Fue entonces cuando recibí la llamada de la pediatra reportándose. Gracias a mi insistencia y presión aceptó realizar el test. Estaban saturados y no era posible, me había dicho al principio. Ya de vuelta en casa recibí la llamada de la autoridad local sanitaria de Berlin en la que me notificaban que oficialmente mi hijo entraba en cuarentena al haber tenido contacto directo con un caso positivo. La cuarentena significaba -me explicaron- no poner un solo pie fuera de nuestro apartamento a menos que alguno de nosotros presentara síntomas. En ese caso habría que acudir a un hospital. Habría seguimiento y consecuencias en caso de no cumplirla a cabalidad, advirtieron. Pero reconocieron también, ante mi pregunta, que la situación está como nunca antes y que ninguna linea telefónica ni de autoridades ni de médicos privados se da abasto ante la permanente demanda de la población por descartar contagio. Por eso es que a los niños del grupo de mi hijo ni ellos podrían ofrecerles la posibilidad de una prueba.
Al colgar el teléfono, por extraño que suene, sentí alivio. Las 24 horas previas habían sido de mucha tensión y preocupación: ver el virus y la posibilidad de contagio tan cerca; buscar entonces a toda costa un soporte -a través de la prueba- que me diera certidumbre para confirmar o descartar el contagio.

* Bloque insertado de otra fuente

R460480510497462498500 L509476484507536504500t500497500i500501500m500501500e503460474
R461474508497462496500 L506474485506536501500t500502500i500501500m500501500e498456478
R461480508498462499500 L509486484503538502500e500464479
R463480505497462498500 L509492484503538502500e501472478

Ahora quedaba solo esperar el resultado de la prueba de mi hijo, vigilar que no aparecieran síntomas y, aunque suene raro, había la certeza de que estábamos bajo vigilancia oficial y si algo nos pasaba recibiríamos ayuda.
La cuarentena transcurrió en orden. El grupo de mi hijo en la Kita fue cerrado durante ese tiempo y, por fortuna, ningún otro niño -incluido el mío- ni padre de familia, ni maestras dieron positivo al test. Mis días se volvieron más caóticos de lo que ya de por sí son porque tener en casa a un niño de cuatro años encerrado todo el día no es fácil. Más aún cuando se está en medio de un proyecto profesional muy importante y se tienen que realizar juntas virtuales, llamadas telefónicas y lecturas con un niño inquiero al lado de uno.

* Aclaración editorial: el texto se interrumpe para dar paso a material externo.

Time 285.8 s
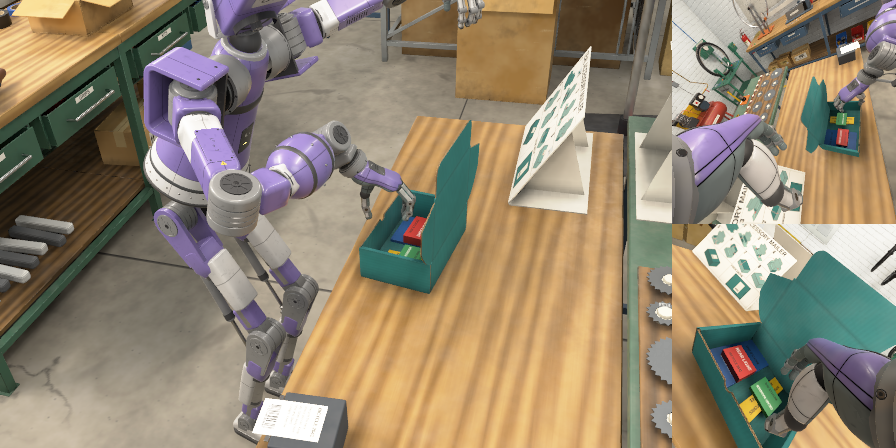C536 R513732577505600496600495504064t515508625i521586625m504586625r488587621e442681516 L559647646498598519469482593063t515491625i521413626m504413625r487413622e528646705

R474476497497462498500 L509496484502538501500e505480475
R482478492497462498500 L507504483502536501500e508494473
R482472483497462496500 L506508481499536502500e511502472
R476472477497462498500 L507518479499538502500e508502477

Pero sin duda, no fui ni soy la única. La semana pasada la Sociedad Alemana de Profesores dio a conocer una cifra reveladora que nos deja ver lo grave de la emergencia: en septiembre hubo en Alemania alrededor de 50,000 estudiantes en cuarentena; en este noviembre son 300,000 y al rededor de 30,000 mil profesores.
Se dice que somos ejemplo en Europa para la gestión del coronavirus, pero en realidad hay países que lo han hecho mucho mejor, como Grecia.
La realidad es que caminamos sobre suelo minado. Y nadie sabe en qué momento nos tocará pisar la granada que nos lanzará directo al encierro casero. Y cuando es así, cuando menos hay alguien que lo disfruta. Mi hijo al menos, en nuestro caso.